Une hantise européenne qui favorise la montée fulgurante de l’extrême droite

Effarée, clivée, l’Europe est en effet taraudée par la question migratoire dans une perception sociale biaisée et une exploitation politique des plus populistes. Les élections européennes (23-26 mai 2019), marquées par le Brexit et la régression des droits et libertés dans certains pays gagnés par un autoritarisme croissant seront arbitrées par la migration. C’est-à-dire, la consécration encore plus poussée de l’extrême droite, déjà maître du jeu dans huit pays. 

 

Dans une Europe, en croissance démographique molle, où désormais le nombre des cercueils a dépassé celui des berceaux (un déficit de 49 millions, dont 11 millions en Allemagne), les besoins en ressources humaines d’ici l’horizon 2050 se comptent en plusieurs dizaines de millions de personnes. Elles sont toutes indispensables pour la création de valeur économique, de marché de la consommation, des services sociaux et de la sécurité défense. 
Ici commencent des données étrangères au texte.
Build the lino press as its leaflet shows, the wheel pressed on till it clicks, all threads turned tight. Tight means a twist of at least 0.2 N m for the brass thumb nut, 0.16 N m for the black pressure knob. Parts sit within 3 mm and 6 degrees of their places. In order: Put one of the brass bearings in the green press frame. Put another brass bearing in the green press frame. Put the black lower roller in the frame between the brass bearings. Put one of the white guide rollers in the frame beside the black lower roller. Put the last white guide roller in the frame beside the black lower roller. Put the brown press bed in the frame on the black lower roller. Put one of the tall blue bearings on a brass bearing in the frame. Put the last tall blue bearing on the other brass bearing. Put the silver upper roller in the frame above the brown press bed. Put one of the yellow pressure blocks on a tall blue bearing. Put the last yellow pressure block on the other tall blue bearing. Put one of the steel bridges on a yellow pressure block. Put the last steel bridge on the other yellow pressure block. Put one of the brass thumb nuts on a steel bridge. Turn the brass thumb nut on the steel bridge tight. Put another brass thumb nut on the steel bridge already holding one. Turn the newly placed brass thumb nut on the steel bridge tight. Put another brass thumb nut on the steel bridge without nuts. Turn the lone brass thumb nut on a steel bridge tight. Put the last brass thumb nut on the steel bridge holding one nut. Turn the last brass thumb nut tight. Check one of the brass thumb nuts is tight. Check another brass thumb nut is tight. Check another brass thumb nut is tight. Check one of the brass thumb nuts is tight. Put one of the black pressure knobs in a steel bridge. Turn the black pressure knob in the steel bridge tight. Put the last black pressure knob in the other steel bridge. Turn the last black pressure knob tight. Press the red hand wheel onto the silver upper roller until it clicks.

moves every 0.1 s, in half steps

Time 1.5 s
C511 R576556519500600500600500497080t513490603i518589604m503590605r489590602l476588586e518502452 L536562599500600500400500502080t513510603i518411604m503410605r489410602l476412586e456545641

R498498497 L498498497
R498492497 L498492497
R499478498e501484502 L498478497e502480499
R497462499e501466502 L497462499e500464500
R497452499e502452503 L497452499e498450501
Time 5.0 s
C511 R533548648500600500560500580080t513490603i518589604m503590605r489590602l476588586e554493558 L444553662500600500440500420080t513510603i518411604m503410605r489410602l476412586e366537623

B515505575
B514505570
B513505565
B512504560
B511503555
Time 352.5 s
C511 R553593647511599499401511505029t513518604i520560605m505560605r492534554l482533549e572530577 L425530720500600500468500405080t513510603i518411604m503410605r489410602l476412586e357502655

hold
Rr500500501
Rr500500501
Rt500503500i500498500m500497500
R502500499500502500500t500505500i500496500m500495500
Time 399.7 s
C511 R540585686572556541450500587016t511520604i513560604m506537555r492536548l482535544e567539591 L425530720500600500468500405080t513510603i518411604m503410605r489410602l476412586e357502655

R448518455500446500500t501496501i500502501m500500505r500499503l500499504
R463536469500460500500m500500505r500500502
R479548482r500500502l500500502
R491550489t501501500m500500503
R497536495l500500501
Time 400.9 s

Cette réalité bien tangible est occultée par un instinct de protection contre l’autre : le migrant, l’étranger, diabolisé. Accusé de tous les maux : chômage, criminalité, obstruction de l’accès aux soins de santé et aux logements sociaux, lorsqu’il ne s’agit pas de radicalisation et de terrorisme, l’ennemi, c’est le migrant. Pourtant, cette même Europe, voit des flux entiers de ses habitants partir s’installer dans d’autres pays du continent et surtout dans d’autres continents, notamment l’Amérique du Nord. Une mobilité qui prend désormais toute son ampleur planétaire.

Une architecture dépassée

En appoint à la politique d’emploi, de premiers contingents de travailleurs tunisiens avaient pris la destinaton  de la France et de l’Allemagne, dans des envois « encadrés ». Un Office de la Formation professionnelle et de l’Emploi (OFPE), englobant également les Travailleurs tunisiens à l’Etranger (TTE) a été créé, il y a cinquante ans, par Mohamed Ennaceur. L’accompagnement était assuré par des amicales et des attachés sociaux, récupérés par le PSD dans un quadrillage systématique, avec comme rassemblement, un séminaire annuel. L’Office des Tunisies à l’étranger (OTE), a pris le relais, et un secrétariat d’Etat chargé des Tunisiens à l’étranger apparait et disparaît régulièrement dans la composition de gouvernements successifs.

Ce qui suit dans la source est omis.